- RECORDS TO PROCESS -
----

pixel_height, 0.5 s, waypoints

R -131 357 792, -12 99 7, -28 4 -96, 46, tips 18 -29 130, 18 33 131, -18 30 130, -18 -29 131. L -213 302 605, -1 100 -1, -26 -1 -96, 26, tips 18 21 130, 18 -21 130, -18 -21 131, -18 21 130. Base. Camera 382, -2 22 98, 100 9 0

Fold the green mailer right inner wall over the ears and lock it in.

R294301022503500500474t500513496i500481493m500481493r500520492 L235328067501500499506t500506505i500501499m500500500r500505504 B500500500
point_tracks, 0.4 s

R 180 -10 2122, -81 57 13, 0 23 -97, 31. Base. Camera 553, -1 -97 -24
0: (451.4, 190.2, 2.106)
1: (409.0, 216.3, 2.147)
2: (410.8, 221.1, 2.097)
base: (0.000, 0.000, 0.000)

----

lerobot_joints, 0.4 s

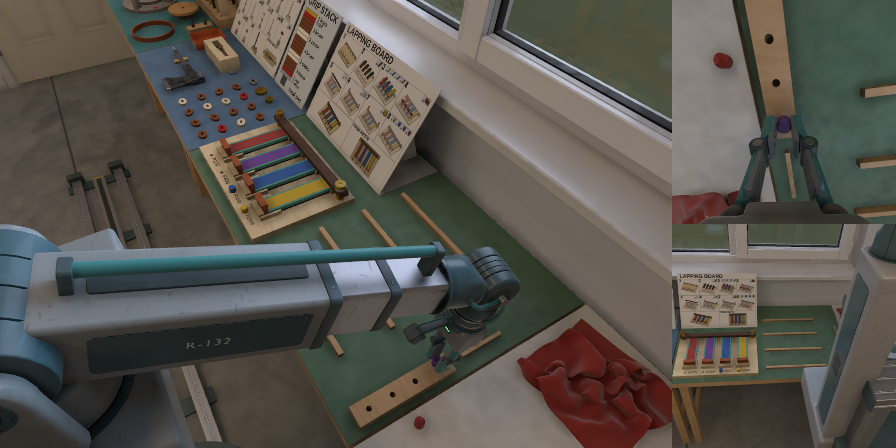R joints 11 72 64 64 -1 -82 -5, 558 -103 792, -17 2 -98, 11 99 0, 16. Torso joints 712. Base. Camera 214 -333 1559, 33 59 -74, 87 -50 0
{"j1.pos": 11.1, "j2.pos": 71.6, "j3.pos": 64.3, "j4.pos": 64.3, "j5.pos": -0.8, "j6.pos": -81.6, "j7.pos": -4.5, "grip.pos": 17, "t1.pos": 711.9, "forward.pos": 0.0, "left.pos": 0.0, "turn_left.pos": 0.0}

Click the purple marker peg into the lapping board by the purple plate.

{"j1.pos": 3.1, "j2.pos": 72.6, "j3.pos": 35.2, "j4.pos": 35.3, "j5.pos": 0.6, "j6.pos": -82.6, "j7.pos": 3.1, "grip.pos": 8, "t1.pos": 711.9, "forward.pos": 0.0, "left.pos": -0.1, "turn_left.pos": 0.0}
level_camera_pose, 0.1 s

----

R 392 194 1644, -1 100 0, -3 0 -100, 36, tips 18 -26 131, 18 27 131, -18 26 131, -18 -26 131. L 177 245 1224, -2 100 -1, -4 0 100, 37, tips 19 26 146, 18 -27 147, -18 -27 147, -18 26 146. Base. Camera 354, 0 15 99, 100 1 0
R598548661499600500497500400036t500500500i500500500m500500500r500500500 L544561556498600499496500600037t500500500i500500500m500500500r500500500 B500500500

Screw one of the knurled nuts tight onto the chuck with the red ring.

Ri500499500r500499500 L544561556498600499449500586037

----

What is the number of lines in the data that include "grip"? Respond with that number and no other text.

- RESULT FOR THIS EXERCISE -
2